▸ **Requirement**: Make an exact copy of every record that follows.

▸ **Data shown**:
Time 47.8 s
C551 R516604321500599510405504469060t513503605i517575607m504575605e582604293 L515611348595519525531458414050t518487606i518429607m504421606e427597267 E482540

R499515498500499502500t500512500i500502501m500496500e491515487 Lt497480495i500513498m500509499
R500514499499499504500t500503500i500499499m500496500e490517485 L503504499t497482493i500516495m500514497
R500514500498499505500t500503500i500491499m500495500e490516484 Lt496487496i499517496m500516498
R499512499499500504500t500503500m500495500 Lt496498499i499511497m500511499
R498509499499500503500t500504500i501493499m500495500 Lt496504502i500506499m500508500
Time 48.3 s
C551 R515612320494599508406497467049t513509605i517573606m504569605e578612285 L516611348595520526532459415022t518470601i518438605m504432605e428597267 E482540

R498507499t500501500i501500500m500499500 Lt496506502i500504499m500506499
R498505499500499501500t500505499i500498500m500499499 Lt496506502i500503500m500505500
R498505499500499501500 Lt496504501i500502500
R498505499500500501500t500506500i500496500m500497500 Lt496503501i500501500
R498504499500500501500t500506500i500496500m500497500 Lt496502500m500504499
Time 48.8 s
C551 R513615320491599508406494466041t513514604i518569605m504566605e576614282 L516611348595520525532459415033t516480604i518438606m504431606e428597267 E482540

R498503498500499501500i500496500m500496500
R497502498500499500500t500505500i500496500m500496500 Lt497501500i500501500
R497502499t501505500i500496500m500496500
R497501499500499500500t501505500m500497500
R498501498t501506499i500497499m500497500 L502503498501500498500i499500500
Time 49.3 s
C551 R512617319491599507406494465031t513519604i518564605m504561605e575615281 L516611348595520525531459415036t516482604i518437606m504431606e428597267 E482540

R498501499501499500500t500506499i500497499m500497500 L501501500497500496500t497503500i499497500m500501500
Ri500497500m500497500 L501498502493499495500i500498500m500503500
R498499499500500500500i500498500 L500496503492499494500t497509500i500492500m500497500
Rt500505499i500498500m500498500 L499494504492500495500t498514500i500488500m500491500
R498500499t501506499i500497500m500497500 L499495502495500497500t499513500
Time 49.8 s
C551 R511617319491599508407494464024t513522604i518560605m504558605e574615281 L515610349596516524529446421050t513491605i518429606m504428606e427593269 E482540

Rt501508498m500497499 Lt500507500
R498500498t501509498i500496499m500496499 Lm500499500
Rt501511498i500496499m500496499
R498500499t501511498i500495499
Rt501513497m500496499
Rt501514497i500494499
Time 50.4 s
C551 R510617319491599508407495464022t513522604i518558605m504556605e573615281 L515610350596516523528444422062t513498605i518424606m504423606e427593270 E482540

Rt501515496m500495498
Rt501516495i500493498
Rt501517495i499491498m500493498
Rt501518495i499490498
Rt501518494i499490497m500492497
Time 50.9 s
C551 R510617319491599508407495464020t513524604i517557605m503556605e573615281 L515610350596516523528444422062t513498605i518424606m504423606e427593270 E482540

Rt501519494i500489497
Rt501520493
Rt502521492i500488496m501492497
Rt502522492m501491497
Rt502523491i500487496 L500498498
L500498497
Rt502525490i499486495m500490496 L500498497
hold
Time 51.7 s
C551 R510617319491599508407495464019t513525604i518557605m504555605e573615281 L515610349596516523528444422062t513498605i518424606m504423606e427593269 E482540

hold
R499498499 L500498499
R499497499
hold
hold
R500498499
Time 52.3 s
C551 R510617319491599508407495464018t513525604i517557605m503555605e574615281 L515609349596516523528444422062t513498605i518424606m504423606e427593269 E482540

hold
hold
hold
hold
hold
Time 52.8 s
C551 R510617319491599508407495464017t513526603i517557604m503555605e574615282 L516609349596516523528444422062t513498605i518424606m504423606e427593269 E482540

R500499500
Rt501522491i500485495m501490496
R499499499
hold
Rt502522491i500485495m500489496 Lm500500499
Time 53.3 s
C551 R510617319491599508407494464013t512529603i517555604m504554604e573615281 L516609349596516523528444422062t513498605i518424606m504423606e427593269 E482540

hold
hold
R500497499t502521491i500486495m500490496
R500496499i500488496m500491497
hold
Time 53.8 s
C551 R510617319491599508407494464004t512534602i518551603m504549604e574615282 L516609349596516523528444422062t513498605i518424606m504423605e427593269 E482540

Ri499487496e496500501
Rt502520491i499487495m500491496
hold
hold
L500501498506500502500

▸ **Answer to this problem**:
Time 47.8 s
C551 R516604321500599510405504469060t513503605i517575607m504575605e582604293 L515611348595519525531458414050t518487606i518429607m504421606e427597267 E482540

R499515498500499502500t500512500i500502501m500496500e491515487 Lt497480495i500513498m500509499
R500514499499499504500t500503500i500499499m500496500e490517485 L503504499t497482493i500516495m500514497
R500514500498499505500t500503500i500491499m500495500e490516484 Lt496487496i499517496m500516498
R499512499499500504500t500503500m500495500 Lt496498499i499511497m500511499
R498509499499500503500t500504500i501493499m500495500 Lt496504502i500506499m500508500
Time 48.3 s
C551 R515612320494599508406497467049t513509605i517573606m504569605e578612285 L516611348595520526532459415022t518470601i518438605m504432605e428597267 E482540

R498507499t500501500i501500500m500499500 Lt496506502i500504499m500506499
R498505499500499501500t500505499i500498500m500499499 Lt496506502i500503500m500505500
R498505499500499501500 Lt496504501i500502500
R498505499500500501500t500506500i500496500m500497500 Lt496503501i500501500
R498504499500500501500t500506500i500496500m500497500 Lt496502500m500504499
Time 48.8 s
C551 R513615320491599508406494466041t513514604i518569605m504566605e576614282 L516611348595520525532459415033t516480604i518438606m504431606e428597267 E482540

R498503498500499501500i500496500m500496500
R497502498500499500500t500505500i500496500m500496500 Lt497501500i500501500
R497502499t501505500i500496500m500496500
R497501499500499500500t501505500m500497500
R498501498t501506499i500497499m500497500 L502503498501500498500i499500500
Time 49.3 s
C551 R512617319491599507406494465031t513519604i518564605m504561605e575615281 L516611348595520525531459415036t516482604i518437606m504431606e428597267 E482540

R498501499501499500500t500506499i500497499m500497500 L501501500497500496500t497503500i499497500m500501500
Ri500497500m500497500 L501498502493499495500i500498500m500503500
R498499499500500500500i500498500 L500496503492499494500t497509500i500492500m500497500
Rt500505499i500498500m500498500 L499494504492500495500t498514500i500488500m500491500
R498500499t501506499i500497500m500497500 L499495502495500497500t499513500
Time 49.8 s
C551 R511617319491599508407494464024t513522604i518560605m504558605e574615281 L515610349596516524529446421050t513491605i518429606m504428606e427593269 E482540

Rt501508498m500497499 Lt500507500
R498500498t501509498i500496499m500496499 Lm500499500
Rt501511498i500496499m500496499
R498500499t501511498i500495499
Rt501513497m500496499
Rt501514497i500494499
Time 50.4 s
C551 R510617319491599508407495464022t513522604i518558605m504556605e573615281 L515610350596516523528444422062t513498605i518424606m504423606e427593270 E482540

Rt501515496m500495498
Rt501516495i500493498
Rt501517495i499491498m500493498
Rt501518495i499490498
Rt501518494i499490497m500492497
Time 50.9 s
C551 R510617319491599508407495464020t513524604i517557605m503556605e573615281 L515610350596516523528444422062t513498605i518424606m504423606e427593270 E482540

Rt501519494i500489497
Rt501520493
Rt502521492i500488496m501492497
Rt502522492m501491497
Rt502523491i500487496 L500498498
L500498497
Rt502525490i499486495m500490496 L500498497
hold
Time 51.7 s
C551 R510617319491599508407495464019t513525604i518557605m504555605e573615281 L515610349596516523528444422062t513498605i518424606m504423606e427593269 E482540

hold
R499498499 L500498499
R499497499
hold
hold
R500498499
Time 52.3 s
C551 R510617319491599508407495464018t513525604i517557605m503555605e574615281 L515609349596516523528444422062t513498605i518424606m504423606e427593269 E482540

hold
hold
hold
hold
hold
Time 52.8 s
C551 R510617319491599508407495464017t513526603i517557604m503555605e574615282 L516609349596516523528444422062t513498605i518424606m504423606e427593269 E482540

R500499500
Rt501522491i500485495m501490496
R499499499
hold
Rt502522491i500485495m500489496 Lm500500499
Time 53.3 s
C551 R510617319491599508407494464013t512529603i517555604m504554604e573615281 L516609349596516523528444422062t513498605i518424606m504423606e427593269 E482540

hold
hold
R500497499t502521491i500486495m500490496
R500496499i500488496m500491497
hold
Time 53.8 s
C551 R510617319491599508407494464004t512534602i518551603m504549604e574615282 L516609349596516523528444422062t513498605i518424606m504423605e427593269 E482540

Ri499487496e496500501
Rt502520491i499487495m500491496
hold
hold
L500501498506500502500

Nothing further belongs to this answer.